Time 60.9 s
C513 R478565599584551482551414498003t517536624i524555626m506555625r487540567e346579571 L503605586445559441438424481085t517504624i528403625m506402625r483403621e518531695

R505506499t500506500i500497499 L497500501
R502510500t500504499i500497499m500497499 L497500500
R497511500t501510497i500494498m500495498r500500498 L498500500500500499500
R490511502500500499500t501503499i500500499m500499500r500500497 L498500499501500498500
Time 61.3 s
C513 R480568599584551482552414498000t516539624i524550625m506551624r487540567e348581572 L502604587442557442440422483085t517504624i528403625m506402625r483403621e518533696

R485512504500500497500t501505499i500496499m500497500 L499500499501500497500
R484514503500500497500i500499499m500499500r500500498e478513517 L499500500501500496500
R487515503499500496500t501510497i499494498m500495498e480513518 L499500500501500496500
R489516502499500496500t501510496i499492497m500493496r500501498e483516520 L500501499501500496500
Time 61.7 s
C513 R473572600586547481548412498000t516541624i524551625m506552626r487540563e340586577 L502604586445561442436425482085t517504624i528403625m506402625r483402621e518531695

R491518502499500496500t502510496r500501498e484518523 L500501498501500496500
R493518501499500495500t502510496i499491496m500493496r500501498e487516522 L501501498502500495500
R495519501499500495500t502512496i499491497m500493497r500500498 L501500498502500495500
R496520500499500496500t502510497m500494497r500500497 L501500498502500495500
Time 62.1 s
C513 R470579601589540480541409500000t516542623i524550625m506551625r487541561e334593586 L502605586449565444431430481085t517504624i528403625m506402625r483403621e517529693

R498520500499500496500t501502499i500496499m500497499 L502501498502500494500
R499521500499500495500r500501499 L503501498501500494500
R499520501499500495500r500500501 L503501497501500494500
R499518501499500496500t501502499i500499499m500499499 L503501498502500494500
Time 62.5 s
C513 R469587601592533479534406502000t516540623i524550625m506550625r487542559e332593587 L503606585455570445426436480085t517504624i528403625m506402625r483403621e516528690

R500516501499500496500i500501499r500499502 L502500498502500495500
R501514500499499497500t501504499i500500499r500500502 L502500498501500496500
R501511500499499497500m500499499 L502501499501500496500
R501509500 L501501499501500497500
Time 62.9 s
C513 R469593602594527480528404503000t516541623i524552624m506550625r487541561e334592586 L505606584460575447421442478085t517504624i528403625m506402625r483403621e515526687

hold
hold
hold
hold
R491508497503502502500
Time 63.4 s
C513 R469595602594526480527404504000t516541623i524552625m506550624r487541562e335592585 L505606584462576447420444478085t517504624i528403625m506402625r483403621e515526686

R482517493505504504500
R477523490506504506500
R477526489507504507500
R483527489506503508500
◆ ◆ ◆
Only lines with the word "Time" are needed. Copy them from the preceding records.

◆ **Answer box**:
Time 60.9 s
Time 61.3 s
Time 61.7 s
Time 62.1 s
Time 62.5 s
Time 62.9 s
Time 63.4 s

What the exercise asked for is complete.